Most forms of mechanical engineering emphasise the second (predictive) approach, particularly for safety critical equipment, since the systems are simple (compared to a lot of software) and the costs of failure are high. On the other hand, a lot of software development emphasises the first (agile/reactive) approach, because the costs associated with failures are (normally) a lot less than the costs associated with development.
Of course, a lot of pejorative terms get mixed up in this, like: "sloppy engineering", and "cowboy developers", vs "expensive failures" and "moribund bureaucracy" but really, these approaches are just the result of the same cost/benefit analysis producing different answers given different input conditions.

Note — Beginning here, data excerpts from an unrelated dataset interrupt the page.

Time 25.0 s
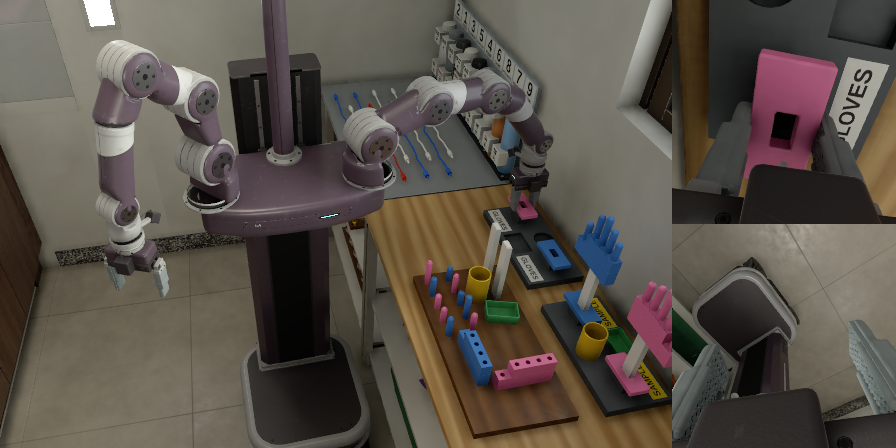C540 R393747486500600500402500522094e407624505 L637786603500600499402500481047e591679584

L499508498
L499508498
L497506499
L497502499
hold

Problems mainly arise when you use the wrong risk-management approach for the wrong application; or for the wrong part of the application. Things can get quite subtle quite quickly.
One of the challenges in developing automotive ADAS systems is that a lot of the software is safety critical, and therefore very expensive to write, because of all of the (necessary) bureaucratic support that the OEMs require for traceability and accountability.
Equally, a lot of the advanced functionality for machine vision / Radar / Lidar signal processing is very advanced, and (unfortunately) has a lot of necessary complexity. As a result it is very very costly to develop when using the former approach; yet may be involved in safety-critical functions.
This is not by any means a solved problem, and very much requires detailed management on a case-by-case basis.
Certainly testing infrastructure becomes much more important as the sensor systems that we develop become more complex. (Disclaimer: my area of interest). Indeed, my experience indicates that for sophisticated sensor systems well over 80% of the effort (measured by both in hours of development & size of the code-base) is associated with test infrastructure, and less than 20% with the software that ends up in the vehicle.
Perhaps the word "test" is a misnomer here; since the role of this infrastructure is not so much to do V&V on the completed system, but to help to develop the system's requirements -- to do the "Data Science" and analytics that are needed to understand the operating environment well enough that you can correctly specify the behaviour of the application.